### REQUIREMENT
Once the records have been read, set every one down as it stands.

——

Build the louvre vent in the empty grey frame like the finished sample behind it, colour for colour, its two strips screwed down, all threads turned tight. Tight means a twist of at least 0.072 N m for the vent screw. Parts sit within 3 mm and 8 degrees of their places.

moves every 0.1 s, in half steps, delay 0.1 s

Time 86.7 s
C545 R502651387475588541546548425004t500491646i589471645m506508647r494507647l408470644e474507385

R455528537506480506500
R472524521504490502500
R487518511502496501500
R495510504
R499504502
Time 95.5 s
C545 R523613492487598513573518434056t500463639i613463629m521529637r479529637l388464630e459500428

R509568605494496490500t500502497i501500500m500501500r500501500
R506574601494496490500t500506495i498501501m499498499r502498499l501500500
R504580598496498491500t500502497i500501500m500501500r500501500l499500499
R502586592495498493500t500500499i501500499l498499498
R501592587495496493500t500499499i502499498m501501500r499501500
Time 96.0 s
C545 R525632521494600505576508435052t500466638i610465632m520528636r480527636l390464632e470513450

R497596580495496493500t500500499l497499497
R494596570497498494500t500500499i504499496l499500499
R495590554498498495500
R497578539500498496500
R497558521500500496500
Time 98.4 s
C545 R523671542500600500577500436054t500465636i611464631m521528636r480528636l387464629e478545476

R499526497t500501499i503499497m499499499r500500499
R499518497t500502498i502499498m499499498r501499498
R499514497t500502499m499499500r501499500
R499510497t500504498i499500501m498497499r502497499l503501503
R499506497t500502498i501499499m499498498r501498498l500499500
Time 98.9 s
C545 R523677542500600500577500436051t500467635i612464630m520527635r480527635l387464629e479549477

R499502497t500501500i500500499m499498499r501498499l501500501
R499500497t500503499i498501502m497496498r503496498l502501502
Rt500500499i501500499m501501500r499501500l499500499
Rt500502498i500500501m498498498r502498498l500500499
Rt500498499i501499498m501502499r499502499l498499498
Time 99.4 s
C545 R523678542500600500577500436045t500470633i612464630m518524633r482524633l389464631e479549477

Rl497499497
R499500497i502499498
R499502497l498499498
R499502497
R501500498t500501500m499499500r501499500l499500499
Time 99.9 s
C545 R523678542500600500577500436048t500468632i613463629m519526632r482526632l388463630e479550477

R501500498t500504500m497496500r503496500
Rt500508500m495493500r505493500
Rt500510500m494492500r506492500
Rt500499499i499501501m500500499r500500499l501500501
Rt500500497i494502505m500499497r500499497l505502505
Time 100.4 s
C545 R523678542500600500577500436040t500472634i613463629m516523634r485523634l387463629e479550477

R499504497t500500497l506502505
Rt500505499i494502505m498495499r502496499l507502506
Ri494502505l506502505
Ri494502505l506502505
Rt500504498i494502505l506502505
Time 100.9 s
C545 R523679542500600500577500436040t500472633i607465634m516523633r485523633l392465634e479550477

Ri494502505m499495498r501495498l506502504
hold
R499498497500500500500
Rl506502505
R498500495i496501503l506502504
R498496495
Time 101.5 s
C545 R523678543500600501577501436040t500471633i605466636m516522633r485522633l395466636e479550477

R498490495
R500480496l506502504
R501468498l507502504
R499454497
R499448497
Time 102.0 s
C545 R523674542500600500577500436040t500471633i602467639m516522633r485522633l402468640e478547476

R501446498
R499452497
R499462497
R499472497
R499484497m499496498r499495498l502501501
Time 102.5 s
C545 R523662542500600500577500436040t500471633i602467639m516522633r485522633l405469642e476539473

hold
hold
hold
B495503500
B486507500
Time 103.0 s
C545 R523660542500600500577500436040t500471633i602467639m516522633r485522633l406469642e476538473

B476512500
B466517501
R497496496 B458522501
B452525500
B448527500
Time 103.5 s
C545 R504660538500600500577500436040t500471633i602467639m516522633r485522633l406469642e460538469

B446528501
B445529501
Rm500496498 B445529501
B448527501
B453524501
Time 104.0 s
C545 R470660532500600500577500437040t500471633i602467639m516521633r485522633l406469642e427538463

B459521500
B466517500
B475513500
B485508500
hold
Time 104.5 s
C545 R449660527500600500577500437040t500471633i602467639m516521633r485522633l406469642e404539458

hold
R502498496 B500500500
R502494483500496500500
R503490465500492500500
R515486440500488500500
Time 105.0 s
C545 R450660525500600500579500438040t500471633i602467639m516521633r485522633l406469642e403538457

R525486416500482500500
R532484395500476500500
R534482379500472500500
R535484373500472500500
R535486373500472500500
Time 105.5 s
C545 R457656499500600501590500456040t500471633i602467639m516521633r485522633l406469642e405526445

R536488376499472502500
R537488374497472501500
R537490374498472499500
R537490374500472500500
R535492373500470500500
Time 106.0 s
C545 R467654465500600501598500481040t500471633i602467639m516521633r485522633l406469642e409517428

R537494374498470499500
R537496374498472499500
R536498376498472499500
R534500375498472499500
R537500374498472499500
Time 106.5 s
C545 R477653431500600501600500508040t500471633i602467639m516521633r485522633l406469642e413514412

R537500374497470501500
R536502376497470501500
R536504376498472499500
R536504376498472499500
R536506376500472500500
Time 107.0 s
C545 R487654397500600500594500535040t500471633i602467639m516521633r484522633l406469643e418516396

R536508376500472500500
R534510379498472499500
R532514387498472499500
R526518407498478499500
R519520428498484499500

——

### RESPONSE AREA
Build the louvre vent in the empty grey frame like the finished sample behind it, colour for colour, its two strips screwed down, all threads turned tight. Tight means a twist of at least 0.072 N m for the vent screw. Parts sit within 3 mm and 8 degrees of their places.

moves every 0.1 s, in half steps, delay 0.1 s

Time 86.7 s
C545 R502651387475588541546548425004t500491646i589471645m506508647r494507647l408470644e474507385

R455528537506480506500
R472524521504490502500
R487518511502496501500
R495510504
R499504502
Time 95.5 s
C545 R523613492487598513573518434056t500463639i613463629m521529637r479529637l388464630e459500428

R509568605494496490500t500502497i501500500m500501500r500501500
R506574601494496490500t500506495i498501501m499498499r502498499l501500500
R504580598496498491500t500502497i500501500m500501500r500501500l499500499
R502586592495498493500t500500499i501500499l498499498
R501592587495496493500t500499499i502499498m501501500r499501500
Time 96.0 s
C545 R525632521494600505576508435052t500466638i610465632m520528636r480527636l390464632e470513450

R497596580495496493500t500500499l497499497
R494596570497498494500t500500499i504499496l499500499
R495590554498498495500
R497578539500498496500
R497558521500500496500
Time 98.4 s
C545 R523671542500600500577500436054t500465636i611464631m521528636r480528636l387464629e478545476

R499526497t500501499i503499497m499499499r500500499
R499518497t500502498i502499498m499499498r501499498
R499514497t500502499m499499500r501499500
R499510497t500504498i499500501m498497499r502497499l503501503
R499506497t500502498i501499499m499498498r501498498l500499500
Time 98.9 s
C545 R523677542500600500577500436051t500467635i612464630m520527635r480527635l387464629e479549477

R499502497t500501500i500500499m499498499r501498499l501500501
R499500497t500503499i498501502m497496498r503496498l502501502
Rt500500499i501500499m501501500r499501500l499500499
Rt500502498i500500501m498498498r502498498l500500499
Rt500498499i501499498m501502499r499502499l498499498
Time 99.4 s
C545 R523678542500600500577500436045t500470633i612464630m518524633r482524633l389464631e479549477

Rl497499497
R499500497i502499498
R499502497l498499498
R499502497
R501500498t500501500m499499500r501499500l499500499
Time 99.9 s
C545 R523678542500600500577500436048t500468632i613463629m519526632r482526632l388463630e479550477

R501500498t500504500m497496500r503496500
Rt500508500m495493500r505493500
Rt500510500m494492500r506492500
Rt500499499i499501501m500500499r500500499l501500501
Rt500500497i494502505m500499497r500499497l505502505
Time 100.4 s
C545 R523678542500600500577500436040t500472634i613463629m516523634r485523634l387463629e479550477

R499504497t500500497l506502505
Rt500505499i494502505m498495499r502496499l507502506
Ri494502505l506502505
Ri494502505l506502505
Rt500504498i494502505l506502505
Time 100.9 s
C545 R523679542500600500577500436040t500472633i607465634m516523633r485523633l392465634e479550477

Ri494502505m499495498r501495498l506502504
hold
R499498497500500500500
Rl506502505
R498500495i496501503l506502504
R498496495
Time 101.5 s
C545 R523678543500600501577501436040t500471633i605466636m516522633r485522633l395466636e479550477

R498490495
R500480496l506502504
R501468498l507502504
R499454497
R499448497
Time 102.0 s
C545 R523674542500600500577500436040t500471633i602467639m516522633r485522633l402468640e478547476

R501446498
R499452497
R499462497
R499472497
R499484497m499496498r499495498l502501501
Time 102.5 s
C545 R523662542500600500577500436040t500471633i602467639m516522633r485522633l405469642e476539473

hold
hold
hold
B495503500
B486507500
Time 103.0 s
C545 R523660542500600500577500436040t500471633i602467639m516522633r485522633l406469642e476538473

B476512500
B466517501
R497496496 B458522501
B452525500
B448527500
Time 103.5 s
C545 R504660538500600500577500436040t500471633i602467639m516522633r485522633l406469642e460538469

B446528501
B445529501
Rm500496498 B445529501
B448527501
B453524501
Time 104.0 s
C545 R470660532500600500577500437040t500471633i602467639m516521633r485522633l406469642e427538463

B459521500
B466517500
B475513500
B485508500
hold
Time 104.5 s
C545 R449660527500600500577500437040t500471633i602467639m516521633r485522633l406469642e404539458

hold
R502498496 B500500500
R502494483500496500500
R503490465500492500500
R515486440500488500500
Time 105.0 s
C545 R450660525500600500579500438040t500471633i602467639m516521633r485522633l406469642e403538457

R525486416500482500500
R532484395500476500500
R534482379500472500500
R535484373500472500500
R535486373500472500500
Time 105.5 s
C545 R457656499500600501590500456040t500471633i602467639m516521633r485522633l406469642e405526445

R536488376499472502500
R537488374497472501500
R537490374498472499500
R537490374500472500500
R535492373500470500500
Time 106.0 s
C545 R467654465500600501598500481040t500471633i602467639m516521633r485522633l406469642e409517428

R537494374498470499500
R537496374498472499500
R536498376498472499500
R534500375498472499500
R537500374498472499500
Time 106.5 s
C545 R477653431500600501600500508040t500471633i602467639m516521633r485522633l406469642e413514412

R537500374497470501500
R536502376497470501500
R536504376498472499500
R536504376498472499500
R536506376500472500500
Time 107.0 s
C545 R487654397500600500594500535040t500471633i602467639m516521633r484522633l406469643e418516396

R536508376500472500500
R534510379498472499500
R532514387498472499500
R526518407498478499500
R519520428498484499500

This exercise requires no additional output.